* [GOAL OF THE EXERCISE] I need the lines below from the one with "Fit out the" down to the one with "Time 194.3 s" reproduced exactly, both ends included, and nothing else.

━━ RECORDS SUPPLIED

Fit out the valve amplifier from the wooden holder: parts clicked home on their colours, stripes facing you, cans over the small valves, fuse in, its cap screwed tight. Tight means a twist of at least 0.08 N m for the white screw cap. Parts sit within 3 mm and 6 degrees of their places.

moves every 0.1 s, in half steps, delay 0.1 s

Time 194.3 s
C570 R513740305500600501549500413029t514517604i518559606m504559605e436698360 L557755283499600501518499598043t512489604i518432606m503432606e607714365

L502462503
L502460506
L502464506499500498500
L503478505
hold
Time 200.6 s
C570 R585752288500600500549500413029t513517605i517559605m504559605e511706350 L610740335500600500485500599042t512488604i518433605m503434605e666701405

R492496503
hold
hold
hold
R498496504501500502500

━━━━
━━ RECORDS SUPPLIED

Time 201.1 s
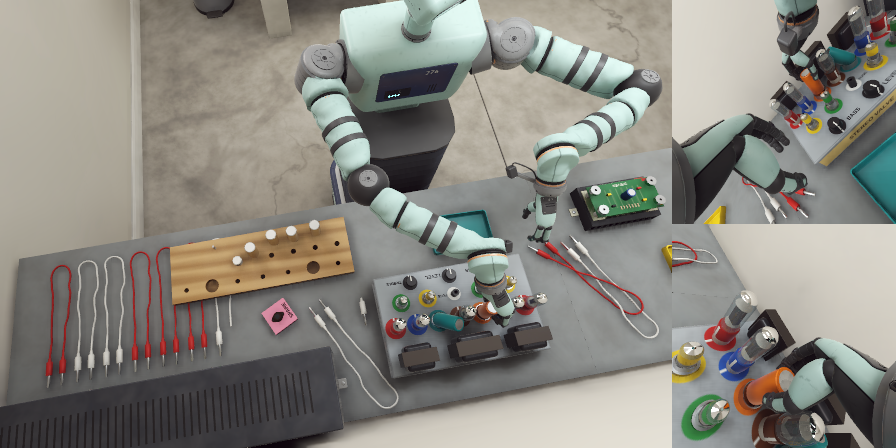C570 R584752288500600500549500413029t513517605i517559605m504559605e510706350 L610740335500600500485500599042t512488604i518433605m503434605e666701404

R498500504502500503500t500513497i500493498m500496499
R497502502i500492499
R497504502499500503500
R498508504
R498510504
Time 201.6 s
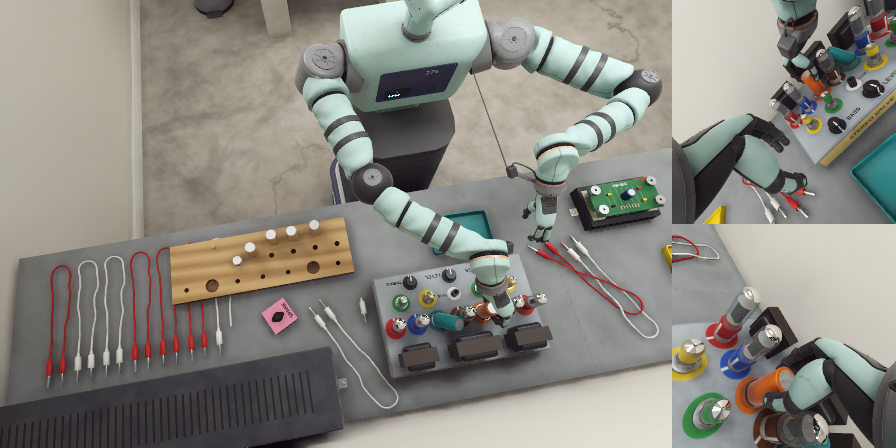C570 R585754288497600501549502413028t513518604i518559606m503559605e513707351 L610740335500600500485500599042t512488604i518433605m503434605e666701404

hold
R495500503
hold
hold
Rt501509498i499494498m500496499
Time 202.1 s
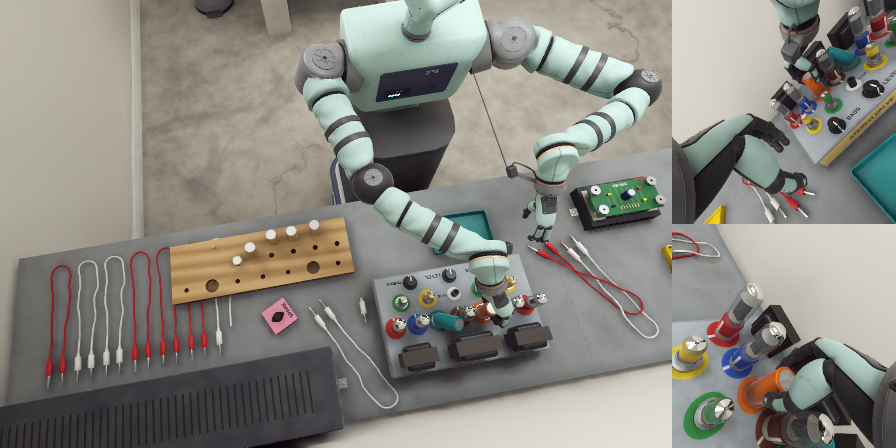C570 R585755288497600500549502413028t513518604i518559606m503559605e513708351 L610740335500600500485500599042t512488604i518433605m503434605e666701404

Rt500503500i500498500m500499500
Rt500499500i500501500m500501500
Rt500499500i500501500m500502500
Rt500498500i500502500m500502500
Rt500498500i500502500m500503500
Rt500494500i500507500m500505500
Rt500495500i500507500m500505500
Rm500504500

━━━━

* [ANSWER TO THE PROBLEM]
Fit out the valve amplifier from the wooden holder: parts clicked home on their colours, stripes facing you, cans over the small valves, fuse in, its cap screwed tight. Tight means a twist of at least 0.08 N m for the white screw cap. Parts sit within 3 mm and 6 degrees of their places.

moves every 0.1 s, in half steps, delay 0.1 s

Time 194.3 s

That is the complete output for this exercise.